Re: [PATCH net-next v5 1/4] bpf: add helper bpf_perf_event_read_value for perf event array map

2017-09-25 Thread Yonghong Song



On 9/21/17 8:15 AM, Alexei Starovoitov wrote:

On 9/20/17 4:07 PM, David Miller wrote:

From: Peter Zijlstra 
Date: Wed, 20 Sep 2017 19:26:51 +0200


Dave, could we have this in a topic tree of sorts, because I have a
pending series to rework all the timekeeping and it might be nice to not
have sfr run into all sorts of conflicts.


If you want to merge it into your tree that's fine.

But it means that any further development done on top of this
work will need to go via you as well.


can we merge this set of patches into both net-next and tip ?
We did such tricks in the past to avoid merge conflicts and
everything went fine during merge window.


Hi, Peter,

Any suggestion for merging this patch? Alexei's idea sounds
reasonable?

Thanks,

Yonghong


Re: [PATCH net-next v5 1/4] bpf: add helper bpf_perf_event_read_value for perf event array map

2017-09-21 Thread Alexei Starovoitov

On 9/20/17 4:07 PM, David Miller wrote:

From: Peter Zijlstra 
Date: Wed, 20 Sep 2017 19:26:51 +0200


Dave, could we have this in a topic tree of sorts, because I have a
pending series to rework all the timekeeping and it might be nice to not
have sfr run into all sorts of conflicts.
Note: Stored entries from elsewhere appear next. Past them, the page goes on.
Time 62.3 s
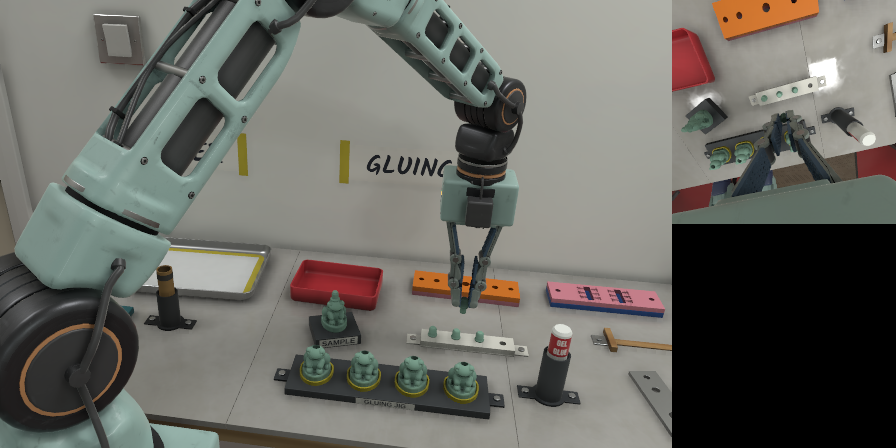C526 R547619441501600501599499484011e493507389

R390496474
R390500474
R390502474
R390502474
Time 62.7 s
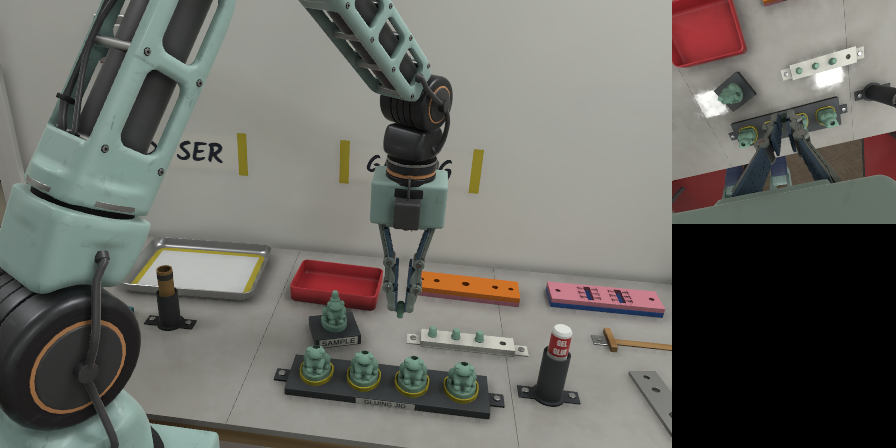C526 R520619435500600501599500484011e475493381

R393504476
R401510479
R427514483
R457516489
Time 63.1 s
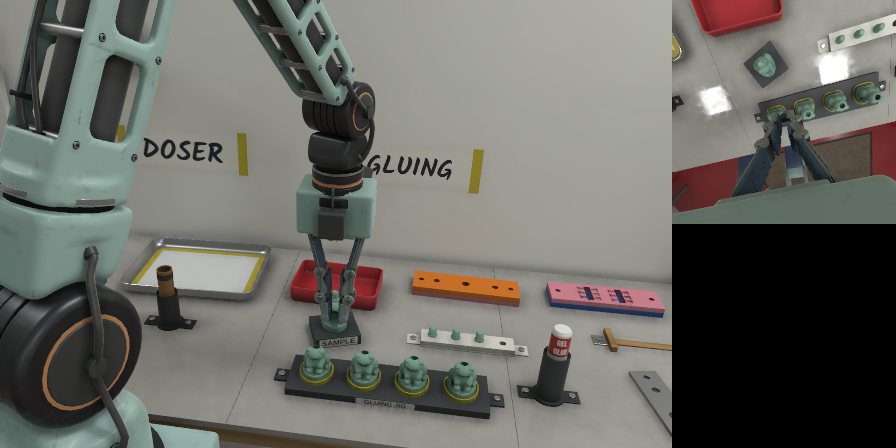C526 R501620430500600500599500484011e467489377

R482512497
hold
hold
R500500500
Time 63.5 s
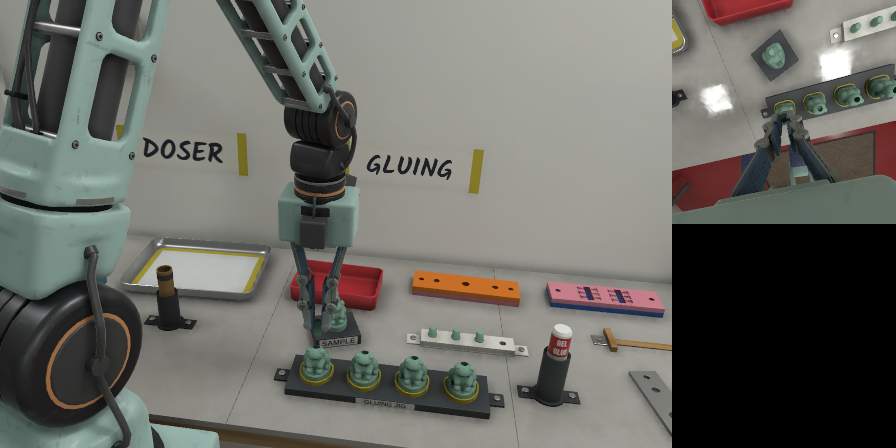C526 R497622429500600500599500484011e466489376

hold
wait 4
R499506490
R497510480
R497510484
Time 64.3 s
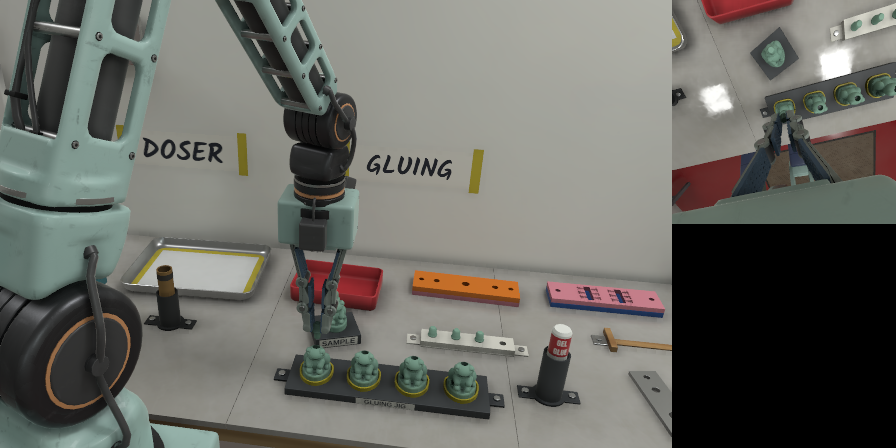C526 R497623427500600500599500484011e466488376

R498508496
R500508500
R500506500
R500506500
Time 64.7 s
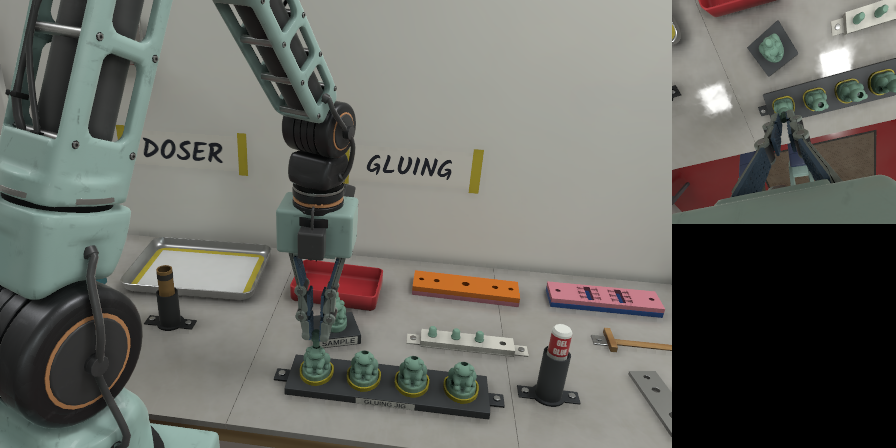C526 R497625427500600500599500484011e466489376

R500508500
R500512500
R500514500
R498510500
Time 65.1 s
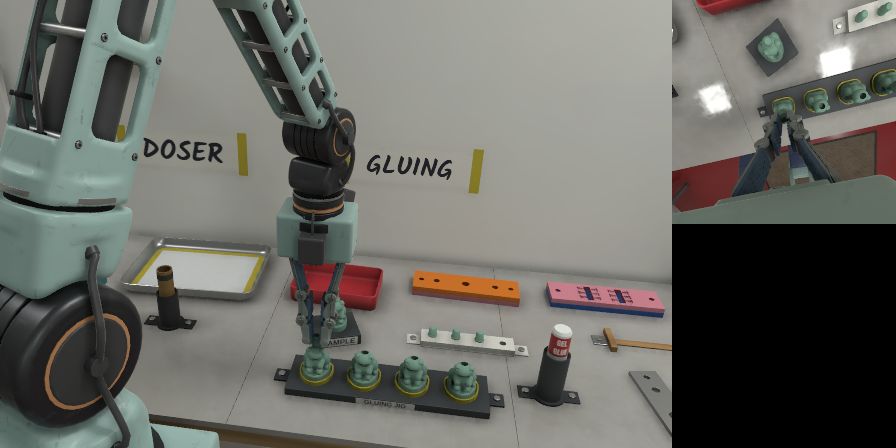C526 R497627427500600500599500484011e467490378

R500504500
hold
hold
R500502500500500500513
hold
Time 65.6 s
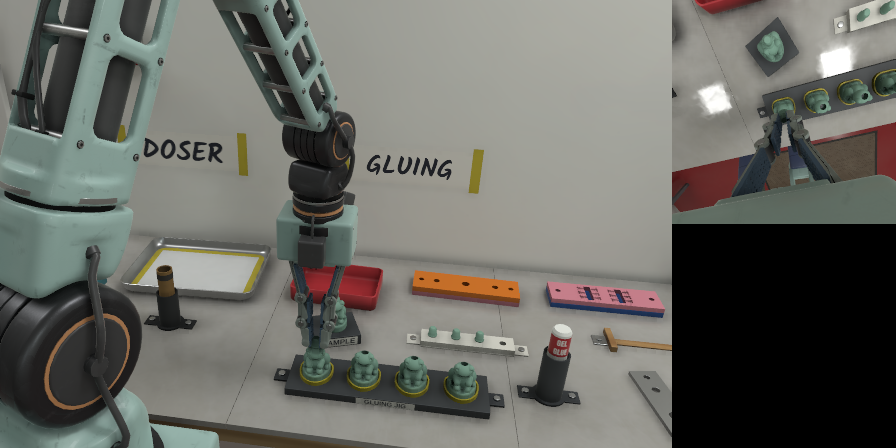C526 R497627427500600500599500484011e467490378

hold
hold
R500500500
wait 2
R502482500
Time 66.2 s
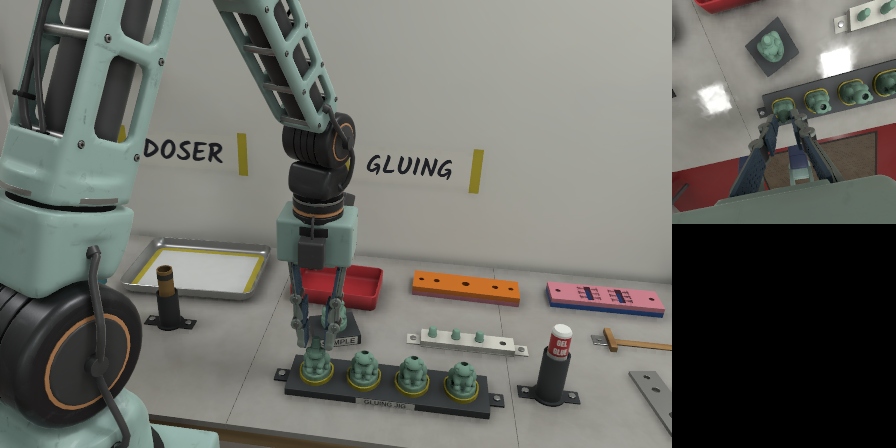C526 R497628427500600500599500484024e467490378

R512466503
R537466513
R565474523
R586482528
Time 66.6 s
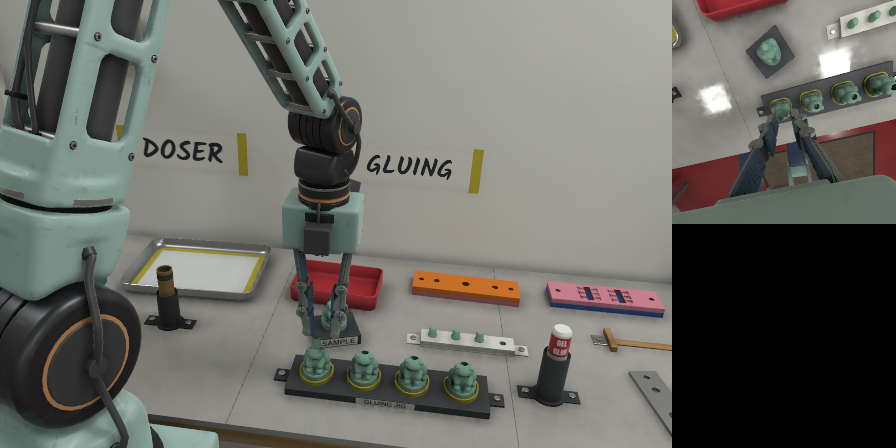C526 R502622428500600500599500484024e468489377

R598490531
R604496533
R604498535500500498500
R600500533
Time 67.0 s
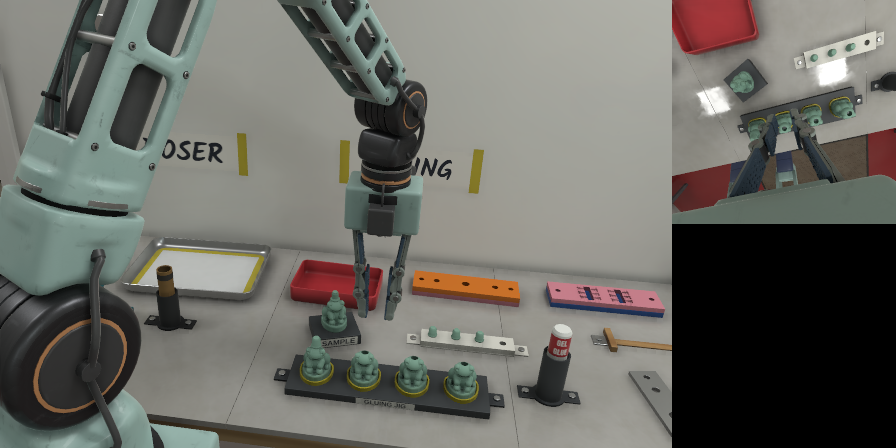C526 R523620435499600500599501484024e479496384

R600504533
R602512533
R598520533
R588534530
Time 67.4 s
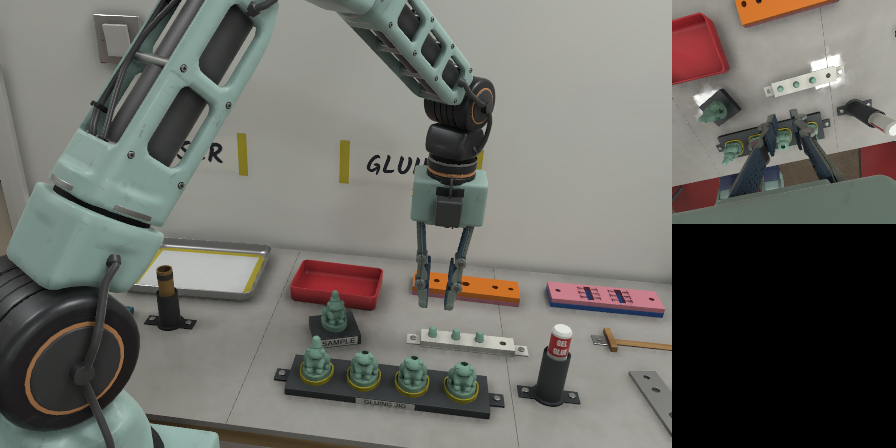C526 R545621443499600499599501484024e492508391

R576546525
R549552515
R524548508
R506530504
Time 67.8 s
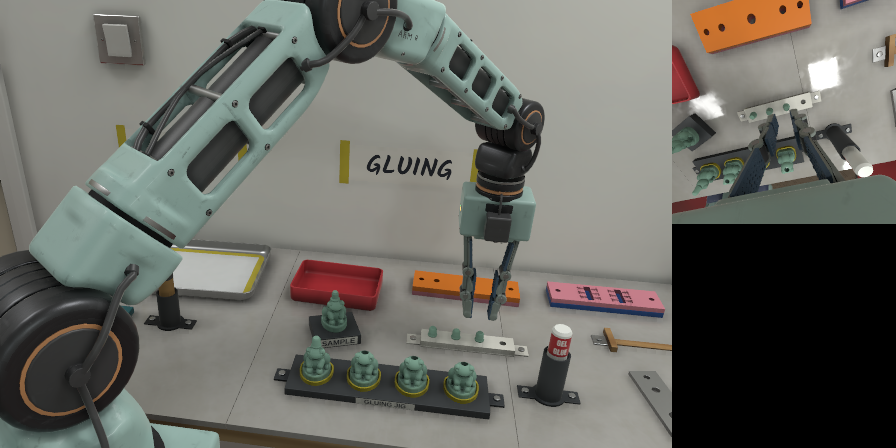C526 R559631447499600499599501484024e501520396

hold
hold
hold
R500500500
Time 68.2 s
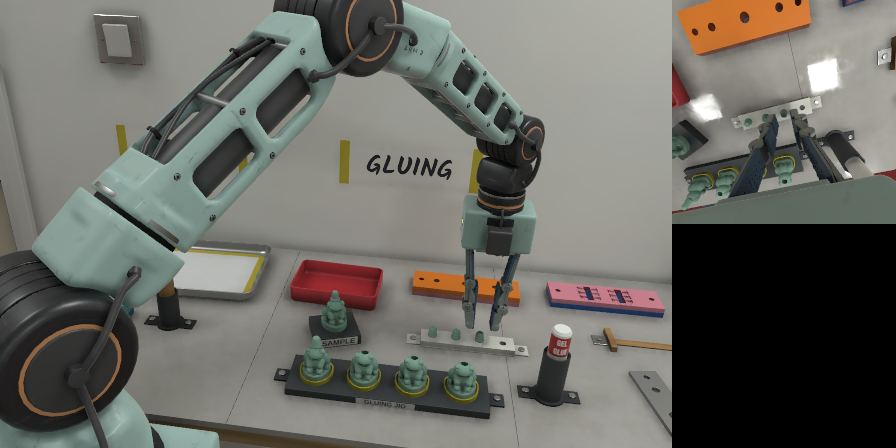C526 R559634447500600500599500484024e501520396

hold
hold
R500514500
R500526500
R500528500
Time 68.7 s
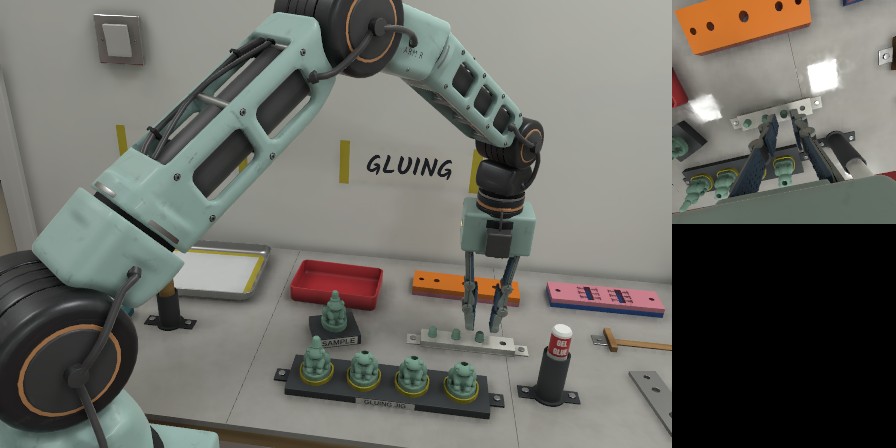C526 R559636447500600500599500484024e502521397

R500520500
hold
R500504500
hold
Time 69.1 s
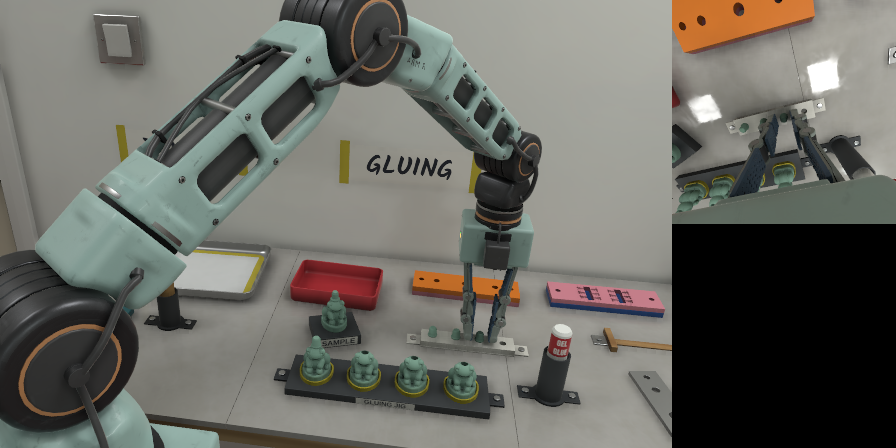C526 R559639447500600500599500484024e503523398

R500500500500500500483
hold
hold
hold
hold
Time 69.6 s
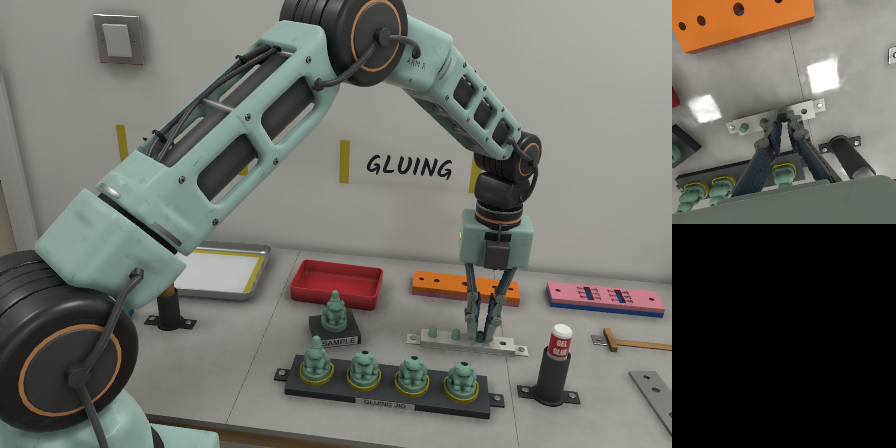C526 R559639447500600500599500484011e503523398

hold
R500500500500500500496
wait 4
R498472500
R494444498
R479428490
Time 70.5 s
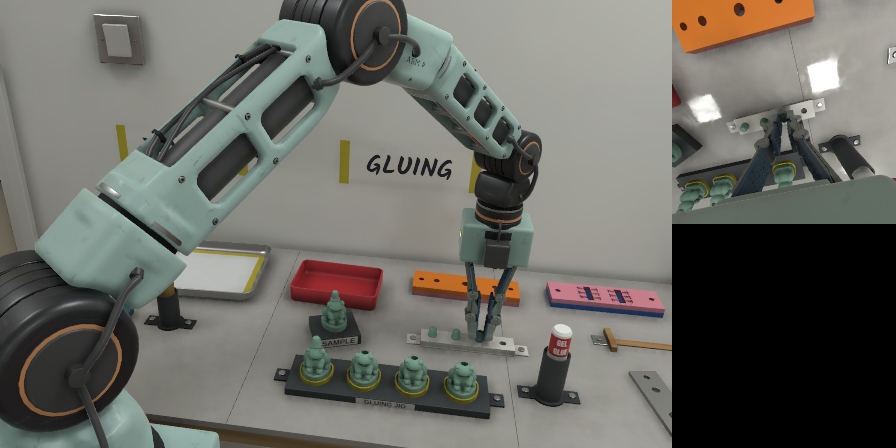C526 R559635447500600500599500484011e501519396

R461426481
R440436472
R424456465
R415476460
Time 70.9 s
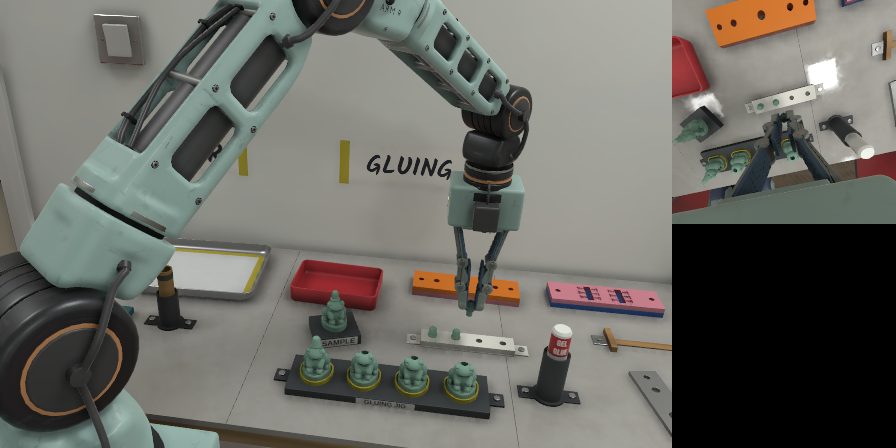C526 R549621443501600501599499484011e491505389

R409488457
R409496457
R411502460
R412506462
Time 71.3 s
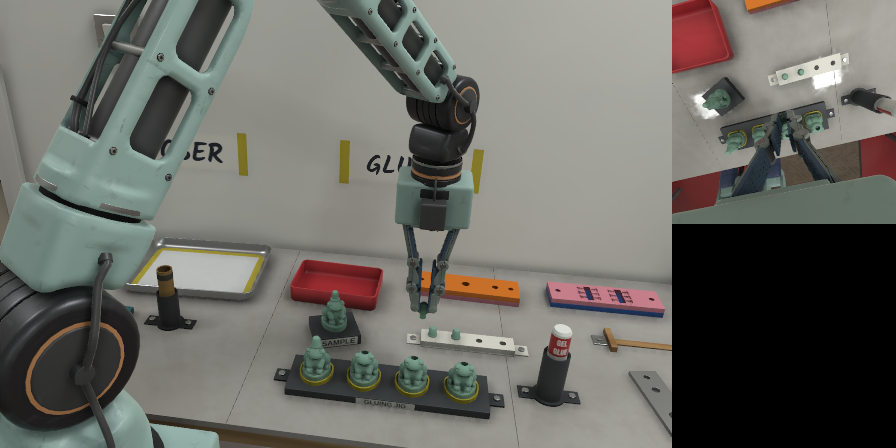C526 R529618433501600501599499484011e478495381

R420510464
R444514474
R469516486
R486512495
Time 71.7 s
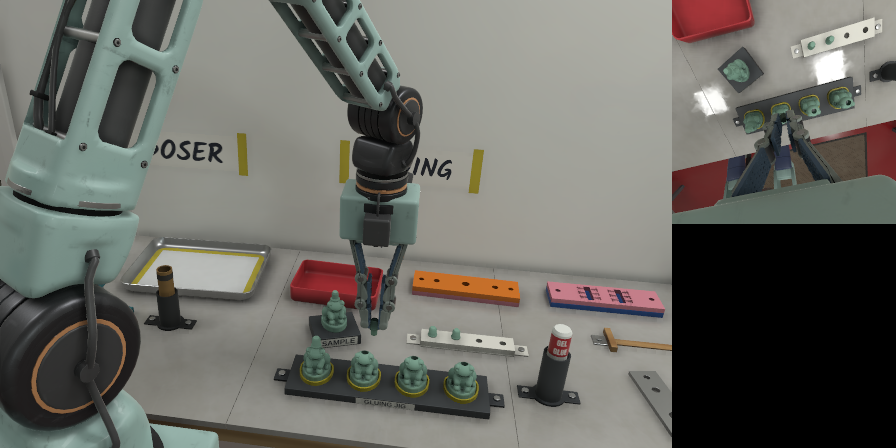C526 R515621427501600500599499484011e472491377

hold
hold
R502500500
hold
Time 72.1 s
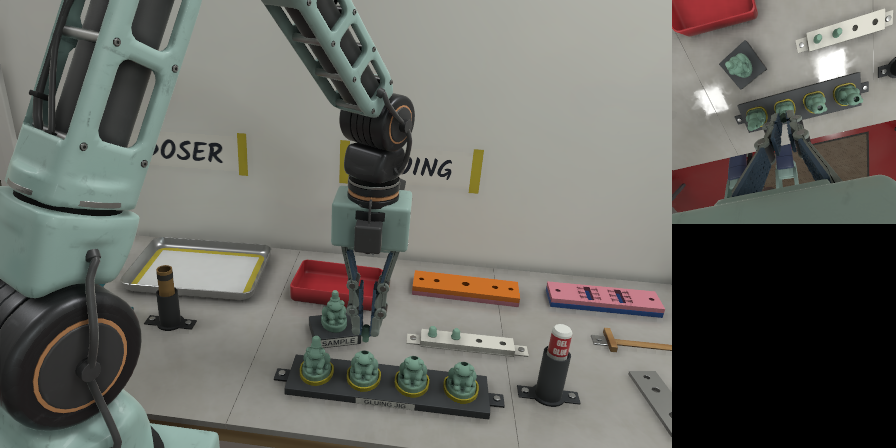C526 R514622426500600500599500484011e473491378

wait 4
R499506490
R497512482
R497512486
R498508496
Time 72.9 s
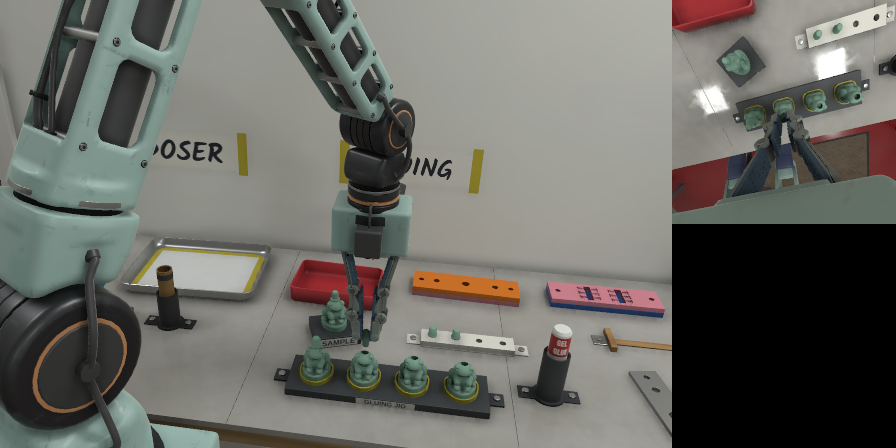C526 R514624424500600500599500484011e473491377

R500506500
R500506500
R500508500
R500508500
If you want to merge it into your tree that's fine.

But it means that any further development done on top of this
work will need to go via you as well.


can we merge this set of patches into both net-next and tip ?
We did such tricks in the past to avoid merge conflicts and
everything went fine during merge window.



Re: [PATCH net-next v5 1/4] bpf: add helper bpf_perf_event_read_value for perf event array map

2017-09-20 Thread David Miller
From: Peter Zijlstra 
Date: Wed, 20 Sep 2017 19:26:51 +0200

> Dave, could we have this in a topic tree of sorts, because I have a
> pending series to rework all the timekeeping and it might be nice to not
> have sfr run into all sorts of conflicts.

If you want to merge it into your tree that's fine.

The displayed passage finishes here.